Benchmarking platform for evaluating how effectively large language models explore and reason about data. Features a live leaderboard, task registry, CLI documentation, and agent performance visualizations.

Build a clean, research-grade web platform that presents LLM benchmark results in a way researchers and practitioners can actually use. The challenge was designing an interface that communicates complex model comparison data clearly — with a live leaderboard, task browsing, and citation tooling — while keeping the experience fast and accessible.
Developed a full-stack benchmark website using Next.js 16 with App Router that surfaces live leaderboard rankings, a browsable task registry, and animated agent performance visualizations. Task data is pulled dynamically from GitHub and presented in a minimal, research-grade UI.
Built an MDX-powered documentation system integrated directly into the app, covering CLI installation, usage guides, and first-steps walkthroughs — with consistent navigation across the entire site.
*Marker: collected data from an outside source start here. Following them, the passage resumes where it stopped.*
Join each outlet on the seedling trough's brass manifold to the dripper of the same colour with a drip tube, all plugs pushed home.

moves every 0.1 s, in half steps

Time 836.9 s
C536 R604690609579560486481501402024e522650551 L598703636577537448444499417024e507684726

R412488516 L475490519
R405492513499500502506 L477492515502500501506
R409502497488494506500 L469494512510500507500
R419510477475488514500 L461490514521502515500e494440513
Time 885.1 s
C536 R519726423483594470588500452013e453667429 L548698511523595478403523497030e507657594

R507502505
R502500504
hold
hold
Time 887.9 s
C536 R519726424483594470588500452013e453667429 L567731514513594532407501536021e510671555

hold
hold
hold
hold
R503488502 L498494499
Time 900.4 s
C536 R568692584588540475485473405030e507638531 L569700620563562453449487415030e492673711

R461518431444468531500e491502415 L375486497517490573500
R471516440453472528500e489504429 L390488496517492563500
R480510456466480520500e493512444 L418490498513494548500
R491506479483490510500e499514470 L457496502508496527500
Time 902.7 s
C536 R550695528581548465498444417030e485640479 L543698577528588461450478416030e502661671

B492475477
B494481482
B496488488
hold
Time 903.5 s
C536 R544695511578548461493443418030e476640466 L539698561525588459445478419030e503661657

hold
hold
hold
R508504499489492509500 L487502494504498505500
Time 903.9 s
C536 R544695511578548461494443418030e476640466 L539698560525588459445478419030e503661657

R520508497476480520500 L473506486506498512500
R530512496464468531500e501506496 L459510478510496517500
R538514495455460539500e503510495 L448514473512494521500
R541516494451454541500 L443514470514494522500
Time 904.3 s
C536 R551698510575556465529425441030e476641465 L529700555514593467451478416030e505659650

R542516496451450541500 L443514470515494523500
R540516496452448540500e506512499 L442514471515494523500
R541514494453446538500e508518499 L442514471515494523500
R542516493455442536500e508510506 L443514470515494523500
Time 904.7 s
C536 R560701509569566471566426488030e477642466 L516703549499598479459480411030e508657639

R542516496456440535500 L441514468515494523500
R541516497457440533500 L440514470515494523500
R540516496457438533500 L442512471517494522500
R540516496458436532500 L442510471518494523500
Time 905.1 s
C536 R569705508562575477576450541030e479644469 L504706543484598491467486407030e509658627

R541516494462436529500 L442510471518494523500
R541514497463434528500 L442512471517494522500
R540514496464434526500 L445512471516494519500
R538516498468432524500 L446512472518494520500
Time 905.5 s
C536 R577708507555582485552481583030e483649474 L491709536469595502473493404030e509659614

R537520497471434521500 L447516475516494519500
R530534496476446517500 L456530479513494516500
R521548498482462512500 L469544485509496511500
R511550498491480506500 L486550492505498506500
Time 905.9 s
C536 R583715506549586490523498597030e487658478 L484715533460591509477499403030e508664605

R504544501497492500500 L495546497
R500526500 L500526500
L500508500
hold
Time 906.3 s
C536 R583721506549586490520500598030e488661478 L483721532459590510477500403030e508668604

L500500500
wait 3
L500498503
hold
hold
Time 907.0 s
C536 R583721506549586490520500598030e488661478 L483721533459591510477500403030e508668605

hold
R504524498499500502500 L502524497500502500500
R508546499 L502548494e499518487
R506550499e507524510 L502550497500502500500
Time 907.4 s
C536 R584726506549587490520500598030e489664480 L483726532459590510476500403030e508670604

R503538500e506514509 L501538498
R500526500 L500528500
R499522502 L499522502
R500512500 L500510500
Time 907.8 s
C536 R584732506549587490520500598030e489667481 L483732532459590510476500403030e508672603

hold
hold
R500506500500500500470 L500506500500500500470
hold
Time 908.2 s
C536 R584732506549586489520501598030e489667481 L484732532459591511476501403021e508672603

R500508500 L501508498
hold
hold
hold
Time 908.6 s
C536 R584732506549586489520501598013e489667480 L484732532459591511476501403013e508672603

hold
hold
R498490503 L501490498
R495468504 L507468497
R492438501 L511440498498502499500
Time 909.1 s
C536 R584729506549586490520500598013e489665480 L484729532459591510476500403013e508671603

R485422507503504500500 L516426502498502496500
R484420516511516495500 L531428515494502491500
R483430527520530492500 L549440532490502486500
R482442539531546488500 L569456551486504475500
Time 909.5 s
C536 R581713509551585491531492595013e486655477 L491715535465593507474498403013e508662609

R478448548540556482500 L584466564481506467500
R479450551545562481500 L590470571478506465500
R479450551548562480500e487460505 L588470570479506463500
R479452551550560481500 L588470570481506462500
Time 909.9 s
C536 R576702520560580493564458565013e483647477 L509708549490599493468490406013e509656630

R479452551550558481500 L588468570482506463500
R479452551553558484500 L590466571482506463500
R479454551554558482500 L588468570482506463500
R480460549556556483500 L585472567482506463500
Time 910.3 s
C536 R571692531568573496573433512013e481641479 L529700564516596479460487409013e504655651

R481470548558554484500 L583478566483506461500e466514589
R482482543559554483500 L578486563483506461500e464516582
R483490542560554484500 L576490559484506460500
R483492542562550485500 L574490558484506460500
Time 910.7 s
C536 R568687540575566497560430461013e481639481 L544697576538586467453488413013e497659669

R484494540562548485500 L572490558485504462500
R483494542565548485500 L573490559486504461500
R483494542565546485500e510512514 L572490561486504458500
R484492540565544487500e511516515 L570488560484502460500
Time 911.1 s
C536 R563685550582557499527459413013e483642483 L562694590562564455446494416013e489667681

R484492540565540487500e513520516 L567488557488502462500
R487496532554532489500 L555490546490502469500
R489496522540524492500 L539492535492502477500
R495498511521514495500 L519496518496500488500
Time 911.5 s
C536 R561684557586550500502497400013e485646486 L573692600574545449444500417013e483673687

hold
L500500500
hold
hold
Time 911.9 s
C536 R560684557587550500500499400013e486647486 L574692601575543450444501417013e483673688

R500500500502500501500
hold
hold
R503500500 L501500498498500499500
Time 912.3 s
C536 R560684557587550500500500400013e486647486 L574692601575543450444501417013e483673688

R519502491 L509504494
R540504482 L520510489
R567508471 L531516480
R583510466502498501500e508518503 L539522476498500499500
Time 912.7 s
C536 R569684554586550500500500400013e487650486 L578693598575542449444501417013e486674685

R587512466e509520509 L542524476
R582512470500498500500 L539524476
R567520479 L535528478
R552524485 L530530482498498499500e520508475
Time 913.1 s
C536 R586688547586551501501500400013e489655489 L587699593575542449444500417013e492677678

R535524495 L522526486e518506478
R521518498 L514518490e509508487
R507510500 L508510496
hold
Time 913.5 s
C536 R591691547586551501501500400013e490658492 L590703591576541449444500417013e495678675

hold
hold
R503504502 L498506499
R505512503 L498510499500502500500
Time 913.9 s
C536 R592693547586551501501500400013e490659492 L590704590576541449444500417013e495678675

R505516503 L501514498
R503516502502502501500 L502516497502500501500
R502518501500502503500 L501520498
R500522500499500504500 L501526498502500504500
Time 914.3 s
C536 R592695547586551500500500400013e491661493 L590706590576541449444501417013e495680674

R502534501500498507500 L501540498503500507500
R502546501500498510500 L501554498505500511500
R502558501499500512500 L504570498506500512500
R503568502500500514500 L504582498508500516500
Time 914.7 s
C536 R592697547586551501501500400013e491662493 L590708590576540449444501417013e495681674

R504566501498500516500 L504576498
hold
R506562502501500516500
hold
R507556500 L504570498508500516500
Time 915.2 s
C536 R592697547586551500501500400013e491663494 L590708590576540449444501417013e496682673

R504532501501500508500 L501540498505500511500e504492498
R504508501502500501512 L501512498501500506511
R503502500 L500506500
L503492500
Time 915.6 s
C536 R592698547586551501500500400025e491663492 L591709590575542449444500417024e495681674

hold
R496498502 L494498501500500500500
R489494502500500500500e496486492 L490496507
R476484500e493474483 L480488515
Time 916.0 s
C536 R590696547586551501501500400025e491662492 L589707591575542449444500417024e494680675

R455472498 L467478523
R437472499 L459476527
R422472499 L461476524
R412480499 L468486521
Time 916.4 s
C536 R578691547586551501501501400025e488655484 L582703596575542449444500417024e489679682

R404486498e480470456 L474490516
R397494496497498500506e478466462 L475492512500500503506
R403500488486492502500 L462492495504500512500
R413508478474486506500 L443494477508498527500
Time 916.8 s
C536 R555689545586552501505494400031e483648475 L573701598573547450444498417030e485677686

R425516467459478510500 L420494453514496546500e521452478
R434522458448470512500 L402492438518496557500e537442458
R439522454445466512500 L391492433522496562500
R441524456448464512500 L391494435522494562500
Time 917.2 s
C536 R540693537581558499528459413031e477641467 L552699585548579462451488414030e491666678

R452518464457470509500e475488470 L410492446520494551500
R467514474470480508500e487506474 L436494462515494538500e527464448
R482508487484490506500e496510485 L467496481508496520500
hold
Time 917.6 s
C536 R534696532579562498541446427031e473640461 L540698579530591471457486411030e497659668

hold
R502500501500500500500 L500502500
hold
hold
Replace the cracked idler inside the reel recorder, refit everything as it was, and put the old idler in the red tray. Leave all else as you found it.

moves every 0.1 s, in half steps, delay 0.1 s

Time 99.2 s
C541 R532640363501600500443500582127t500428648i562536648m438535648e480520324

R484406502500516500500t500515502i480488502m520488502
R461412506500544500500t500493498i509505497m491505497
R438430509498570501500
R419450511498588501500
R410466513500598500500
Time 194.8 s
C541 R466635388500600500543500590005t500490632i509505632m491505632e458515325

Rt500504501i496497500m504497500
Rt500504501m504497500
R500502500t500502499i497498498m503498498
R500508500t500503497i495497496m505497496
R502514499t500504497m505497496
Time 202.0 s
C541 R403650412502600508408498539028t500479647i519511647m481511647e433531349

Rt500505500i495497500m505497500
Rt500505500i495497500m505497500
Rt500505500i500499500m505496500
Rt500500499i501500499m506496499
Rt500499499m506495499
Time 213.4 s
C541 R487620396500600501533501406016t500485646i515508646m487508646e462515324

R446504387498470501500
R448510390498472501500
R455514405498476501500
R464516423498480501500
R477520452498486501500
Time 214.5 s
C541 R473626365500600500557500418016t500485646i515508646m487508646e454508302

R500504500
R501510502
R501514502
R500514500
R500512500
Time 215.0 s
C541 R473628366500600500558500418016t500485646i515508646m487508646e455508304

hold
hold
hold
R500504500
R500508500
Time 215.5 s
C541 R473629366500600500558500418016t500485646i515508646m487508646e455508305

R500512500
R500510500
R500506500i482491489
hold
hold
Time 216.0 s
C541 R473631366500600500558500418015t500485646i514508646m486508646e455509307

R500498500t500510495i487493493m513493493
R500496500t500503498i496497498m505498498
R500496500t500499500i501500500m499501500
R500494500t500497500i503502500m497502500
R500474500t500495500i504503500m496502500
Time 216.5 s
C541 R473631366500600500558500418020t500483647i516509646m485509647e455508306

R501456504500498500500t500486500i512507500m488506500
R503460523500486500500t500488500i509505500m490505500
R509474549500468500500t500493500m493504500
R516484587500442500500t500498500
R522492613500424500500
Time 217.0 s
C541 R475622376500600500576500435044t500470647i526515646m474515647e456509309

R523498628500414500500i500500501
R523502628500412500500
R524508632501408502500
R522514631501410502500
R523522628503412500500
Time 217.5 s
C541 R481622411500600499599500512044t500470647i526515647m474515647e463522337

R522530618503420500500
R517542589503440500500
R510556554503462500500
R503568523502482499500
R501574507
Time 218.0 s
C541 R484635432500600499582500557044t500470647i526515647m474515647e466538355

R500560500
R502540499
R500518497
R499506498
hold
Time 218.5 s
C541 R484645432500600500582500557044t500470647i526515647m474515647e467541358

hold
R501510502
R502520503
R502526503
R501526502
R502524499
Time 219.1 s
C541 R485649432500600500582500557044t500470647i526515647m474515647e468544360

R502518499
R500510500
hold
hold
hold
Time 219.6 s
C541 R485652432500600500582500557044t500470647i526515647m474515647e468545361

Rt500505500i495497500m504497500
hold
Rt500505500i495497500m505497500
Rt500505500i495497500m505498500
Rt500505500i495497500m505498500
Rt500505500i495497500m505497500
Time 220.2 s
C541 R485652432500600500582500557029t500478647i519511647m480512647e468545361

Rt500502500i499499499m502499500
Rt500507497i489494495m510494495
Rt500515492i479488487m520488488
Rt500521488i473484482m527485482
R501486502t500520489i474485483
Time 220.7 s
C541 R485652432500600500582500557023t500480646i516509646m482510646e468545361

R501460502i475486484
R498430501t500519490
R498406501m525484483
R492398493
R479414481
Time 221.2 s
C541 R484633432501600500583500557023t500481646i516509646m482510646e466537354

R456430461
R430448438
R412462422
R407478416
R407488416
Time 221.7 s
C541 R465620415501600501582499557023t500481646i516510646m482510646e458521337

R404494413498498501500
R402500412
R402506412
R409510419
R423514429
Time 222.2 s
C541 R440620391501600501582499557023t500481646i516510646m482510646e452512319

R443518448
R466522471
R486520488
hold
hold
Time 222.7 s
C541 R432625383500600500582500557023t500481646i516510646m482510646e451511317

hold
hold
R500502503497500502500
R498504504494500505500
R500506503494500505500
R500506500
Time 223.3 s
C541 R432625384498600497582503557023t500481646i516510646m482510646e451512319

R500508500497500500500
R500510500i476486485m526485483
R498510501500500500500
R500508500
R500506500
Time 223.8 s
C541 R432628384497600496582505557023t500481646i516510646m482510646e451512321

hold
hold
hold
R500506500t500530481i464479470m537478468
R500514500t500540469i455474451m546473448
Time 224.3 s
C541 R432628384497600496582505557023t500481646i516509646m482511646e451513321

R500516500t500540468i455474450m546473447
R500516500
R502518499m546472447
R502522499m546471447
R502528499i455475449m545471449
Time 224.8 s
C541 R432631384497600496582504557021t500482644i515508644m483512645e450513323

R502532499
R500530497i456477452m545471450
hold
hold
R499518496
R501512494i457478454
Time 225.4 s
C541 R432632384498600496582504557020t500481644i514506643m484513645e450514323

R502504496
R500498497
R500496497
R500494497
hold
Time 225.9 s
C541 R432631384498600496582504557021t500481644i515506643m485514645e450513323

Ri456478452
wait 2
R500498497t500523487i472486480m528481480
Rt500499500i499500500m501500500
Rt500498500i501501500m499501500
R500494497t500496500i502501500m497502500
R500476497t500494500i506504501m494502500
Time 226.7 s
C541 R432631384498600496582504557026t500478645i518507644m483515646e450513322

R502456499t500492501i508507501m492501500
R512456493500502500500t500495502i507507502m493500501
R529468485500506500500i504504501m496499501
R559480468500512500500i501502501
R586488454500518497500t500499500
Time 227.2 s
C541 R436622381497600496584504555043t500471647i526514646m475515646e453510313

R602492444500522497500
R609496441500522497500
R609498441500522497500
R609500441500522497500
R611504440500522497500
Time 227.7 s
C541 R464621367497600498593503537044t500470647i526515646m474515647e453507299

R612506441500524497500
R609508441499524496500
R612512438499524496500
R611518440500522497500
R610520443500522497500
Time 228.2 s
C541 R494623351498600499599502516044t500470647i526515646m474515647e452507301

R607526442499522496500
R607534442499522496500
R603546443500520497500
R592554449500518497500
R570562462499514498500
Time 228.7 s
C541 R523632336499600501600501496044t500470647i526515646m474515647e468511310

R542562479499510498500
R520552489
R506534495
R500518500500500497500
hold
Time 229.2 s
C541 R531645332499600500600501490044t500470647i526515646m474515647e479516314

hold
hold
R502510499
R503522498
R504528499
Built an animated agent performance chart ranked by task resolution success rate. The leaderboard tracks model, organization, score, task count, and version with smooth bar animations on load using GSAP.
Implemented dynamic task fetching from GitHub to power a filterable task browser. Tasks are organized by domain, with featured tasks surfaced on the homepage.
Built a docs site using MDX integrated into Next.js with sidebar navigation covering installation, CLI reference, and first-steps guides — consistent with the rest of the site's design system.
Implemented one-click copy for both plain text and BibTeX citation formats with toast feedback, supporting proper academic attribution.
Delivered a polished, research-grade platform that makes complex benchmark data easy to explore and cite — giving the eda-bench project a credible public face and a solid foundation for community growth.